Like any normal three year old, my daughter Serena is obsessed with her birthday. Although she just had her birthday in November, she's already planning her next one, and talks about it all the time. At this point she's planning two parties: first an Ariel party and then a Rudolph the Red-nosed Reindeer party the next day.
Her birthday obsession recently spawned an interesting conversation.
I was waiting for Serena to finish her business on the potty one day when she announced that she would be getting a penis on her next birthday. She pointed to her side, back near her right kidney, to indicate where her new appendage would be.
Interesting, I thought. I tried to keep a straight face while I composed my response.
I told Serena that penises are great, but vaginas are special too. (Please forgive the anatomical talk; we're big on correct names for body parts in our house. This has led to some awkward conversations at daycare, but that's another blog post.)
'I know, Mama!" she said, as if this was the most obvious thing in the world. "I'm going to have a penis AND a vagina!"
I explained that people either have one or the other. When she asked why, I said that God chooses for us to have either a penis or a vagina when we are born.
Serena mulled this over. This seemed to her like a reasonable explanation, but she wasn't letting go of her request.
She was quiet for a few moments and then said authoritatively that Jesus said that she can have a penis too.
Turns out that Jesus is much more sympathetic to transgender issues.
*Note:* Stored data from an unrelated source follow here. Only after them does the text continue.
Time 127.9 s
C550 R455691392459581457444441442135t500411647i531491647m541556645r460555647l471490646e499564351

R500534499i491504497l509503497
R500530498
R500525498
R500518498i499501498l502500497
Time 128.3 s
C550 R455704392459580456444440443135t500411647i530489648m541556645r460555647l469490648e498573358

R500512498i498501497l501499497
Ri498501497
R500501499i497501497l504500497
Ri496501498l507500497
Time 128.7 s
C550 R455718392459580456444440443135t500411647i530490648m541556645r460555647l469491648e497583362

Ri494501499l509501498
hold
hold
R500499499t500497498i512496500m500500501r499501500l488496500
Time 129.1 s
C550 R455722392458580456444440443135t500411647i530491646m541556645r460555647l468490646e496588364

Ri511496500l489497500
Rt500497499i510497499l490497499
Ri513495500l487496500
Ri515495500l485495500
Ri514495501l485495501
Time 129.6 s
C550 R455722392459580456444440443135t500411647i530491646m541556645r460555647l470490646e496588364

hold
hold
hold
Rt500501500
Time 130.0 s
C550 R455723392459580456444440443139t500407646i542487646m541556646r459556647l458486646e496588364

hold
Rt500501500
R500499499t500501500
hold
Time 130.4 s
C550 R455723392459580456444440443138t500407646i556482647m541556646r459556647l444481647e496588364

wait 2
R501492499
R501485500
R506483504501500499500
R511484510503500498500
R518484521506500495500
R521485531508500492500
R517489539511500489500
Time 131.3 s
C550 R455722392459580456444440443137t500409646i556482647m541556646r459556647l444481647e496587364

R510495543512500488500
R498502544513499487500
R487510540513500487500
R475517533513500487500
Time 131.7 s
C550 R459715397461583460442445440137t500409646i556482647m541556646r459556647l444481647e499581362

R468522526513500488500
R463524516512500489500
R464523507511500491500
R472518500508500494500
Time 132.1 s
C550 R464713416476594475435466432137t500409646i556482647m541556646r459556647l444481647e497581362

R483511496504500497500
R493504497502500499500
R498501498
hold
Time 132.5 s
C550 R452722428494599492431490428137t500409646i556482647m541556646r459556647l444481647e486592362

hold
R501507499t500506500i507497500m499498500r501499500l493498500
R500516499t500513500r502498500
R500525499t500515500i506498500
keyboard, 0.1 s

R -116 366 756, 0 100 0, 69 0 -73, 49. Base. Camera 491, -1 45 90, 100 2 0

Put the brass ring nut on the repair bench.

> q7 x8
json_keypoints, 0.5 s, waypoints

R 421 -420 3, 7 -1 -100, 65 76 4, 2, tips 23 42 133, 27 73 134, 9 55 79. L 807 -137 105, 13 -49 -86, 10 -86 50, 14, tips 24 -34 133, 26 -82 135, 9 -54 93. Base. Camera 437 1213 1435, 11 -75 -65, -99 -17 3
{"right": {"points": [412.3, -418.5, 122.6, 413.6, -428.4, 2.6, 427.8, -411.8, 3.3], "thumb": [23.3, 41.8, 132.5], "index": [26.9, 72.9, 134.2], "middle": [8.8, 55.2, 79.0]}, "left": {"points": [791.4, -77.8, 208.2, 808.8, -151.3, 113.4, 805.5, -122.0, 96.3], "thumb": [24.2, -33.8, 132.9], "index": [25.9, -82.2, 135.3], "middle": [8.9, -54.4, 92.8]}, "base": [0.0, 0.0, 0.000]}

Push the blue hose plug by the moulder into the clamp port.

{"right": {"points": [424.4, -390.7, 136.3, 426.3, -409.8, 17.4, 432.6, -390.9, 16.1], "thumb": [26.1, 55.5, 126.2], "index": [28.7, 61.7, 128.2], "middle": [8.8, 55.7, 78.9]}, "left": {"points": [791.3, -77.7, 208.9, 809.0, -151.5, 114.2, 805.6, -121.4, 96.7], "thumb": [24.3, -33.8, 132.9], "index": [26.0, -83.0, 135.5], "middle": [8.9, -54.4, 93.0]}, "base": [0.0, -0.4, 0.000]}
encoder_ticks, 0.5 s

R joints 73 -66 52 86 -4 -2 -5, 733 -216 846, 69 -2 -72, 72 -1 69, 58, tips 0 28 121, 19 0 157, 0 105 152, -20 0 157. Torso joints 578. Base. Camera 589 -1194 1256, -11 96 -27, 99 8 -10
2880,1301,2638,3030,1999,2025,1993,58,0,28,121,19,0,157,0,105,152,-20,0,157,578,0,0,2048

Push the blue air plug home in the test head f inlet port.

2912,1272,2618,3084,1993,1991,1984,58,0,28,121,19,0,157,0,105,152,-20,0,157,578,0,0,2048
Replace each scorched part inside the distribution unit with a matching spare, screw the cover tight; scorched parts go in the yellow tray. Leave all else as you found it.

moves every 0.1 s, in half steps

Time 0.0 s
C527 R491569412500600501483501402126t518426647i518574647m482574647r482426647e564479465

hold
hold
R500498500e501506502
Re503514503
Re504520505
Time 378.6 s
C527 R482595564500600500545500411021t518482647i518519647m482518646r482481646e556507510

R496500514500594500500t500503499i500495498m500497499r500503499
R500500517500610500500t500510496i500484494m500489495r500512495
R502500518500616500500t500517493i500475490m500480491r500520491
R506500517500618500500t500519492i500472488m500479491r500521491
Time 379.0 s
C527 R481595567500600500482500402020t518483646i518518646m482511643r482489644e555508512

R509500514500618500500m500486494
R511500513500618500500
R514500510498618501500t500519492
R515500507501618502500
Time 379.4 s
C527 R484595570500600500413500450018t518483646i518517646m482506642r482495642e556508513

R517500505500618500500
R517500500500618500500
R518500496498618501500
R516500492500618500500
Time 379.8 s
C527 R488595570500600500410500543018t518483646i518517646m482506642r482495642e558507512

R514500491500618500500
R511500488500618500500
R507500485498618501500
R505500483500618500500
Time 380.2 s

It was about at this point that my mother came in the bathroom to put away some towels. She had overheard the conversation from the next room. On her way out she smiled at me. With just a trace of revenge in her voice she whispered "You can't imagine how much I'm enjoying this."
By now Serena was in the shower. She continued to talk about the new penis she was getting for her birthday. Now that she had escalated the issue to Jesus, she was confident that it was a sure thing.
She launched into a stream of consciousness monologue (as she often does) in her sweet, high, singsong voice.
"I said to Je-suuus, can I have a pe-niiis, and he said OK!!!"
After her shower, the penis talk petered out, so to speak, but it's come up again from time to time. If you ask her, I'm sure she'll tell you that her new penis will arrive on or before mid-November.
I'm not sure what this means. Does she just want to be able to write her name in the snow (we were in Michigan at the time, after all), or is there something more?
Maybe someday I'll look back on this conversation as the first time that Serena verbalized her desire to be a man. Maybe it's natural body curiousity. Maybe she's just feeling outnumbered by the penis-sporting majority in our house. I know I do from time to time.
There are a couple of bright sides to this incident: first, it's a good blackmail story for when she's older, and secondly, I admire her debating skills. It's not every three-year-old who can top God in an argument.
I just hope there's enough time between now and her November birthday for her to forget about her request. I might give in to two birthday parties, but for a new penis she's on her own.